こうして見ると、エアフライヤー市場は単一の勝ち筋に向かっているわけではありません。透明化は有力な流れですが、蒸気、火力、素材安全性、容量、スマート機能といった別解も並走しています。各社はエアフライヤーを何の代替として売るかで、戦い方が異なるのです。

市場を押している需要の正体

健康、簡便、経済性が同時に高い時代

エアフライヤーの人気を支えているのは、健康志向だけではありません。日本政策金融公庫の消費者動向調査(令和7年1月)では、食に関する3大志向は「経済性志向」45.6%、「健康志向」44.0%、「簡便化志向」40.3%でした。エアフライヤーは、この3つを同時に満たしやすい珍しい家電です。油が少なく済む、後片付けが楽、惣菜の温め直しもできるという特性が、現在の食生活の不満にそのまま刺さります。

BRUNOが電気代の安さを、NinjaやXiaomiが脂質カットを、アイリスが簡単・おいしい・ヘルシーの両立を前面に出すのは、消費者ニーズがはっきりしているからです。透明化も、この文脈の中にあります。見えることは安心感を与え、失敗を減らし、再加熱や追加調理の手間を減らします。見た目の良さだけでなく、簡便化の一部として理解するほうが実態に近いでしょう。

1人暮らしと少人数世帯のキッチン事情

もう一つ重要なのは、住環境です。
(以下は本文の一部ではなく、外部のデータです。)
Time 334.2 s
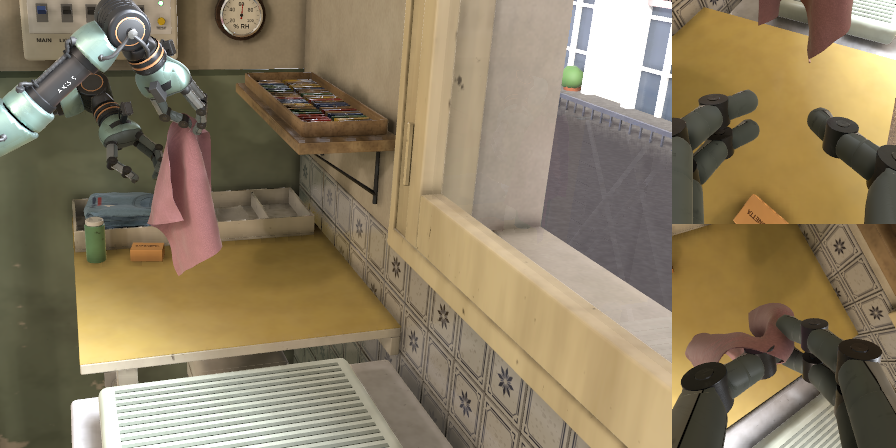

エアフライヤーはオーブンより小さく、揚げ物鍋より油の管理が要らず、電子レンジより表面をカリッと仕上げやすいという中間的な立場にあります。レコルトの旧来のエアーオーブンは約2.8L、Ninjaは約1.9L、BRUNOは約3.5L、Toffyのエアフライヤーミニは1.2Lと、各社が明確に1〜3人暮らしを意識したサイズを用意しているのはこのためです。

一方で、ホームパーティーや家族向けにはXiaomiの6.5LやEPEIOSの4Lボウルのような大容量機が伸びています。市場は一枚岩ではなく、少人数向けの省スペース家電と、家族向けの多機能家電に分かれ始めています。透明モデルが強いのは、この中間帯です。見た目の軽さと適度な容量が、都会のキッチン事情に合いやすいからです。

注意点・展望

このテーマで注意したいのは、透明であれば必ず売れるわけではないことです。実際の使い勝手を左右するのは、容量、音、洗いやすさ、ニオイ残り、温度制御、バスケット素材、安全性表示など多くの要素です。透明ガラスは視認性に優れる一方、重量や破損リスク、熱の持ち方で樹脂バスケットと異なる設計課題もあります。

また、各社の脂質カットや調理効率の数値は、自社試験に基づくものが多く、比較条件がそろっているとは限りません。消費者が本当に比べるべきなのは、宣伝文句の大きさより、自分の世帯人数と使用頻度に合うかどうかです。毎日温め直しに使うなら掃除のしやすさが重要ですし、休日にまとめて作るなら容量と火力が効きます。

今後の展望としては、透明化は一時的な流行ではなく、エアフライヤーが成熟家電に向かう過程の自然な進化と見るべきです。その先では、蒸気機能、アプリ連携、PFAS不使用、交換ボウル、静音性、さらにはレシピ配信まで含めた競争が強まるでしょう。つまり各社は、もう「油を使わない」だけでは売れない段階に入っています。

まとめ

透明なエアフライヤーが支持を集めるのは、見た目が新しいからだけではありません。中が見えないという従来機の不満を解消し、失敗しにくく、置いたままでも気分が上がる家電へ変えたからです。BRUNOとEPEIOSはその流れを代表し、見える調理を商品価値の中心に据えています。

ただし、市場全体では透明化だけが答えではありません。レコルトやアイリスは蒸気で仕上がりを差別化し、NinjaはコンパクトさとPFAS不使用、Xiaomiは大容量と高効率で攻めています。透明エアフライヤー競争の本質は、見えることそのものより、エアフライヤーをどんな暮らしの不満に対応させるかという提案競争にあります。これからの勝敗を分けるのは、見た目と機能をどこまで暮らしに自然につなげられるかです。